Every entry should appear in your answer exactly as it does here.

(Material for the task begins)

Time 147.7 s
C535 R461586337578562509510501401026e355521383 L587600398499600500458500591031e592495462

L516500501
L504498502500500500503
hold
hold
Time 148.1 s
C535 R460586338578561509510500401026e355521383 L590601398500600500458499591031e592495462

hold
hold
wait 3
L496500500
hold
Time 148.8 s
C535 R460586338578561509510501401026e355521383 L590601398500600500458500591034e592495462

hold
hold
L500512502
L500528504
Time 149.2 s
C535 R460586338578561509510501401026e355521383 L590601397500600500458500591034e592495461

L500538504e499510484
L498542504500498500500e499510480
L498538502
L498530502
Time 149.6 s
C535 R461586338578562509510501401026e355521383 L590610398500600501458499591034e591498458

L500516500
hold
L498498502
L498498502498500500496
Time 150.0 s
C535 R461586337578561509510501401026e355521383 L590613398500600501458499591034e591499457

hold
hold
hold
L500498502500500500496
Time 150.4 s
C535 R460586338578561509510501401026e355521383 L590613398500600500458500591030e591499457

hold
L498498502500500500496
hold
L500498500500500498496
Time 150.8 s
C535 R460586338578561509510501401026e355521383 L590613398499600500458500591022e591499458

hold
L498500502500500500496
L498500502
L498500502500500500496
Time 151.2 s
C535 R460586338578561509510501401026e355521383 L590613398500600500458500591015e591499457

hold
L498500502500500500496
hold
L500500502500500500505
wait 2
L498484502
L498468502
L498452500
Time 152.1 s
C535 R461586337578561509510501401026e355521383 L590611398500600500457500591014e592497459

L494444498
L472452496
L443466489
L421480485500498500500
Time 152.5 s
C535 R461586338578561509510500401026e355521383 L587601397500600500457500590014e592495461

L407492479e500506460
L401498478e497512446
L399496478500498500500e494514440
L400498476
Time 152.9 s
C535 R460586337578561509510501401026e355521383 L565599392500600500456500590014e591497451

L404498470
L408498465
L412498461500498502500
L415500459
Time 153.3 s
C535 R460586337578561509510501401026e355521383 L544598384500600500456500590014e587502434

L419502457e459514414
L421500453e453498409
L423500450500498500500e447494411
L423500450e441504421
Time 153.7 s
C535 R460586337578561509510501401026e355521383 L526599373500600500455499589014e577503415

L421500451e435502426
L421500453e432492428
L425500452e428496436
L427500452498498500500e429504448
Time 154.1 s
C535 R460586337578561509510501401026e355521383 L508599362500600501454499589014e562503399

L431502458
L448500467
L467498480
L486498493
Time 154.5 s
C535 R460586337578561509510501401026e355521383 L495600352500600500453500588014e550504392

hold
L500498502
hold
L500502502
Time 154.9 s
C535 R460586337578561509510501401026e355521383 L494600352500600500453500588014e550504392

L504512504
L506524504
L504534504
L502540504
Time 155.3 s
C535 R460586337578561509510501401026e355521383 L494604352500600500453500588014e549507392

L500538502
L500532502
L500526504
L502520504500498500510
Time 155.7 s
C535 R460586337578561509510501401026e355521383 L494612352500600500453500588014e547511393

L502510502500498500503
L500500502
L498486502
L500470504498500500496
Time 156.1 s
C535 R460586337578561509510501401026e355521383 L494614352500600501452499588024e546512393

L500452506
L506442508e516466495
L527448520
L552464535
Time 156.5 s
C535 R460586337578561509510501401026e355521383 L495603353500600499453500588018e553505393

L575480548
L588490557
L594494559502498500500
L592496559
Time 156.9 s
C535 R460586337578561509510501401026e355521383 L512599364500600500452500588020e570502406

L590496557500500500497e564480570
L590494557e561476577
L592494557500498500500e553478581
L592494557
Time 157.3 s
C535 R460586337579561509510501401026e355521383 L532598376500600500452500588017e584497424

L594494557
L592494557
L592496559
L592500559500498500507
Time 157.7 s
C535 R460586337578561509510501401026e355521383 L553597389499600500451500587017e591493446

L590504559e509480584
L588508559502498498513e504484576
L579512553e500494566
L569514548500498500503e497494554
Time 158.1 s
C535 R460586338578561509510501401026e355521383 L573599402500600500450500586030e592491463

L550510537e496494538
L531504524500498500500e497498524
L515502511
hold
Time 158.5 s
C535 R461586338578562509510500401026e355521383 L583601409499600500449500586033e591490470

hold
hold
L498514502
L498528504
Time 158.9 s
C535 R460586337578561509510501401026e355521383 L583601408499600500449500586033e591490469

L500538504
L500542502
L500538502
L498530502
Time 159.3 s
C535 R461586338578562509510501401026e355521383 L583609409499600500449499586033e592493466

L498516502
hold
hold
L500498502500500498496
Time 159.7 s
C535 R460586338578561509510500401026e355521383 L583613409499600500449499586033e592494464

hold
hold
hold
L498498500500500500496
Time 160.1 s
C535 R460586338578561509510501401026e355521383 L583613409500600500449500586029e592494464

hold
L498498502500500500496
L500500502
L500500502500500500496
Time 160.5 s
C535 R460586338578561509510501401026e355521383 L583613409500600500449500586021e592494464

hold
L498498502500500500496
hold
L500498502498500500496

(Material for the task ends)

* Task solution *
Time 147.7 s
C535 R461586337578562509510501401026e355521383 L587600398499600500458500591031e592495462

L516500501
L504498502500500500503
hold
hold
Time 148.1 s
C535 R460586338578561509510500401026e355521383 L590601398500600500458499591031e592495462

hold
hold
wait 3
L496500500
hold
Time 148.8 s
C535 R460586338578561509510501401026e355521383 L590601398500600500458500591034e592495462

hold
hold
L500512502
L500528504
Time 149.2 s
C535 R460586338578561509510501401026e355521383 L590601397500600500458500591034e592495461

L500538504e499510484
L498542504500498500500e499510480
L498538502
L498530502
Time 149.6 s
C535 R461586338578562509510501401026e355521383 L590610398500600501458499591034e591498458

L500516500
hold
L498498502
L498498502498500500496
Time 150.0 s
C535 R461586337578561509510501401026e355521383 L590613398500600501458499591034e591499457

hold
hold
hold
L500498502500500500496
Time 150.4 s
C535 R460586338578561509510501401026e355521383 L590613398500600500458500591030e591499457

hold
L498498502500500500496
hold
L500498500500500498496
Time 150.8 s
C535 R460586338578561509510501401026e355521383 L590613398499600500458500591022e591499458

hold
L498500502500500500496
L498500502
L498500502500500500496
Time 151.2 s
C535 R460586338578561509510501401026e355521383 L590613398500600500458500591015e591499457

hold
L498500502500500500496
hold
L500500502500500500505
wait 2
L498484502
L498468502
L498452500
Time 152.1 s
C535 R461586337578561509510501401026e355521383 L590611398500600500457500591014e592497459

L494444498
L472452496
L443466489
L421480485500498500500
Time 152.5 s
C535 R461586338578561509510500401026e355521383 L587601397500600500457500590014e592495461

L407492479e500506460
L401498478e497512446
L399496478500498500500e494514440
L400498476
Time 152.9 s
C535 R460586337578561509510501401026e355521383 L565599392500600500456500590014e591497451

L404498470
L408498465
L412498461500498502500
L415500459
Time 153.3 s
C535 R460586337578561509510501401026e355521383 L544598384500600500456500590014e587502434

L419502457e459514414
L421500453e453498409
L423500450500498500500e447494411
L423500450e441504421
Time 153.7 s
C535 R460586337578561509510501401026e355521383 L526599373500600500455499589014e577503415

L421500451e435502426
L421500453e432492428
L425500452e428496436
L427500452498498500500e429504448
Time 154.1 s
C535 R460586337578561509510501401026e355521383 L508599362500600501454499589014e562503399

L431502458
L448500467
L467498480
L486498493
Time 154.5 s
C535 R460586337578561509510501401026e355521383 L495600352500600500453500588014e550504392

hold
L500498502
hold
L500502502
Time 154.9 s
C535 R460586337578561509510501401026e355521383 L494600352500600500453500588014e550504392

L504512504
L506524504
L504534504
L502540504
Time 155.3 s
C535 R460586337578561509510501401026e355521383 L494604352500600500453500588014e549507392

L500538502
L500532502
L500526504
L502520504500498500510
Time 155.7 s
C535 R460586337578561509510501401026e355521383 L494612352500600500453500588014e547511393

L502510502500498500503
L500500502
L498486502
L500470504498500500496
Time 156.1 s
C535 R460586337578561509510501401026e355521383 L494614352500600501452499588024e546512393

L500452506
L506442508e516466495
L527448520
L552464535
Time 156.5 s
C535 R460586337578561509510501401026e355521383 L495603353500600499453500588018e553505393

L575480548
L588490557
L594494559502498500500
L592496559
Time 156.9 s
C535 R460586337578561509510501401026e355521383 L512599364500600500452500588020e570502406

L590496557500500500497e564480570
L590494557e561476577
L592494557500498500500e553478581
L592494557
Time 157.3 s
C535 R460586337579561509510501401026e355521383 L532598376500600500452500588017e584497424

L594494557
L592494557
L592496559
L592500559500498500507
Time 157.7 s
C535 R460586337578561509510501401026e355521383 L553597389499600500451500587017e591493446

L590504559e509480584
L588508559502498498513e504484576
L579512553e500494566
L569514548500498500503e497494554
Time 158.1 s
C535 R460586338578561509510501401026e355521383 L573599402500600500450500586030e592491463

L550510537e496494538
L531504524500498500500e497498524
L515502511
hold
Time 158.5 s
C535 R461586338578562509510500401026e355521383 L583601409499600500449500586033e591490470

hold
hold
L498514502
L498528504
Time 158.9 s
C535 R460586337578561509510501401026e355521383 L583601408499600500449500586033e591490469

L500538504
L500542502
L500538502
L498530502
Time 159.3 s
C535 R461586338578562509510501401026e355521383 L583609409499600500449499586033e592493466

L498516502
hold
hold
L500498502500500498496
Time 159.7 s
C535 R460586338578561509510500401026e355521383 L583613409499600500449499586033e592494464

hold
hold
hold
L498498500500500500496
Time 160.1 s
C535 R460586338578561509510501401026e355521383 L583613409500600500449500586029e592494464

hold
L498498502500500500496
L500500502
L500500502500500500496
Time 160.5 s
C535 R460586338578561509510501401026e355521383 L583613409500600500449500586021e592494464

hold
L498498502500500500496
hold
L500498502498500500496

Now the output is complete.